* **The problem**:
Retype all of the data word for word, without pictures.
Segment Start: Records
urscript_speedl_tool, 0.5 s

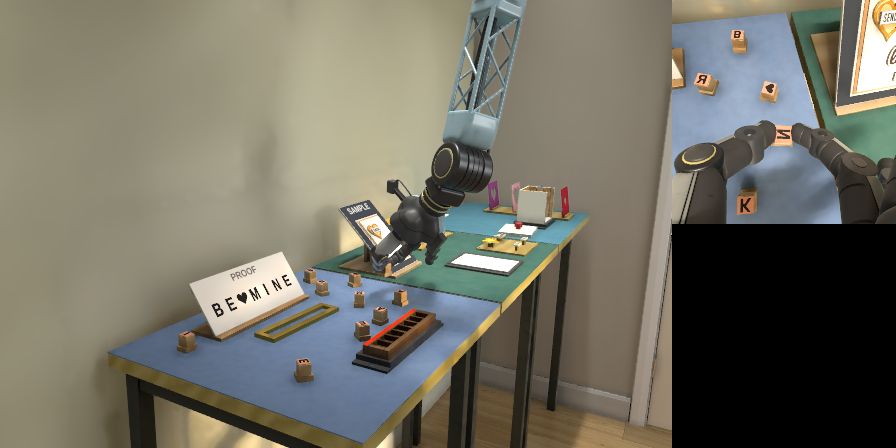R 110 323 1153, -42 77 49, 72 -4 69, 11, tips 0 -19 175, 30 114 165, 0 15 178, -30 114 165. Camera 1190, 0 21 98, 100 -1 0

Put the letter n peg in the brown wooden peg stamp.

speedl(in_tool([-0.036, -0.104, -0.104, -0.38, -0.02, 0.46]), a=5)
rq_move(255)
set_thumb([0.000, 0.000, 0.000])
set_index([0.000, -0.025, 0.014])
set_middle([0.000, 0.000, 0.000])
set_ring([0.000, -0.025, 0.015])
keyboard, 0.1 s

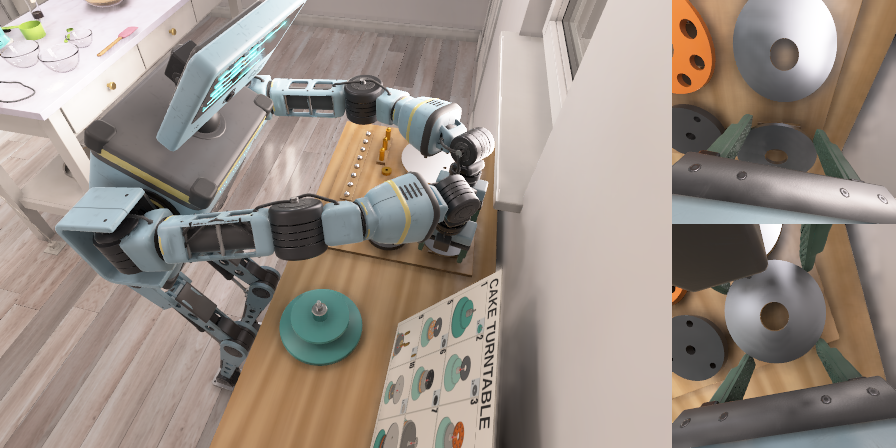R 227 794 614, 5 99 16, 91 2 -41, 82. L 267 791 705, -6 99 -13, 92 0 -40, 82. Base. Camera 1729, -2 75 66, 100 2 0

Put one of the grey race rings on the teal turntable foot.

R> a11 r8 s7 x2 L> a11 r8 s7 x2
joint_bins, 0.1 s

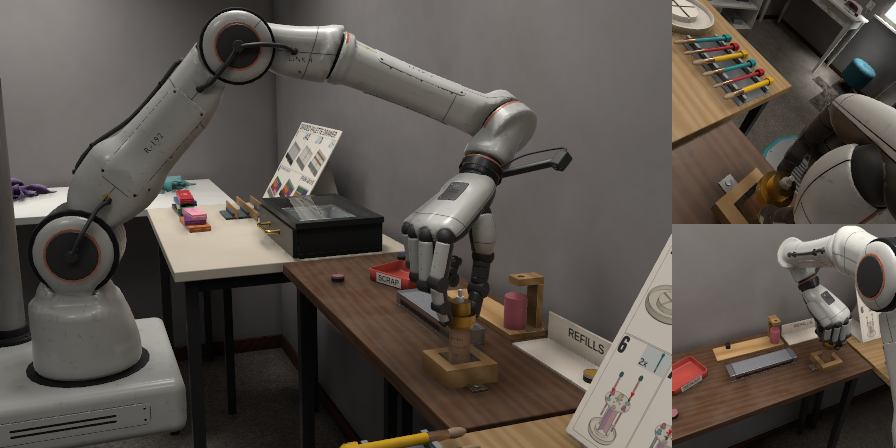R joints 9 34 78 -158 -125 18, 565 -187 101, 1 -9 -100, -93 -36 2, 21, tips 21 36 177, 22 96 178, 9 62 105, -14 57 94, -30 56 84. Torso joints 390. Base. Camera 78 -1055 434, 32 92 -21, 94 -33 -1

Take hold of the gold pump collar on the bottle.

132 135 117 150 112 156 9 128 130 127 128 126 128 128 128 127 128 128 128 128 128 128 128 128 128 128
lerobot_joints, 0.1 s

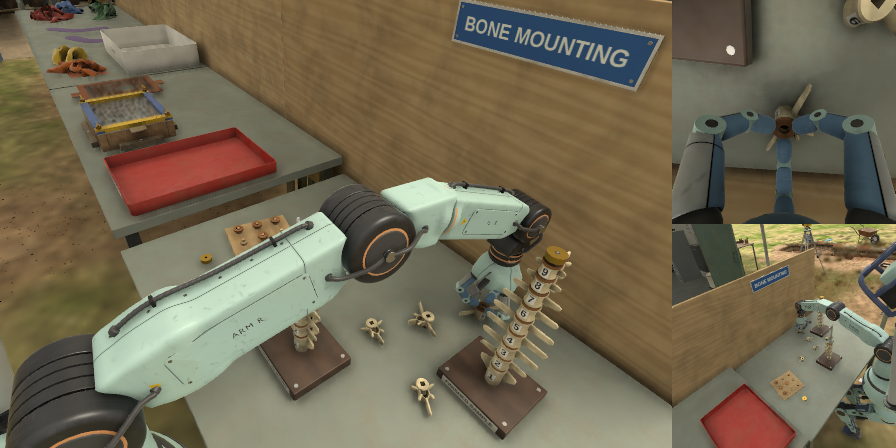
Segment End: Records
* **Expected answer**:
urscript_speedl_tool, 0.5 s

R 110 323 1153, -42 77 49, 72 -4 69, 11, tips 0 -19 175, 30 114 165, 0 15 178, -30 114 165. Camera 1190, 0 21 98, 100 -1 0

Put the letter n peg in the brown wooden peg stamp.

speedl(in_tool([-0.036, -0.104, -0.104, -0.38, -0.02, 0.46]), a=5)
rq_move(255)
set_thumb([0.000, 0.000, 0.000])
set_index([0.000, -0.025, 0.014])
set_middle([0.000, 0.000, 0.000])
set_ring([0.000, -0.025, 0.015])
keyboard, 0.1 s

R 227 794 614, 5 99 16, 91 2 -41, 82. L 267 791 705, -6 99 -13, 92 0 -40, 82. Base. Camera 1729, -2 75 66, 100 2 0

Put one of the grey race rings on the teal turntable foot.

R> a11 r8 s7 x2 L> a11 r8 s7 x2
joint_bins, 0.1 s

R joints 9 34 78 -158 -125 18, 565 -187 101, 1 -9 -100, -93 -36 2, 21, tips 21 36 177, 22 96 178, 9 62 105, -14 57 94, -30 56 84. Torso joints 390. Base. Camera 78 -1055 434, 32 92 -21, 94 -33 -1

Take hold of the gold pump collar on the bottle.

132 135 117 150 112 156 9 128 130 127 128 126 128 128 128 127 128 128 128 128 128 128 128 128 128 128
lerobot_joints, 0.1 s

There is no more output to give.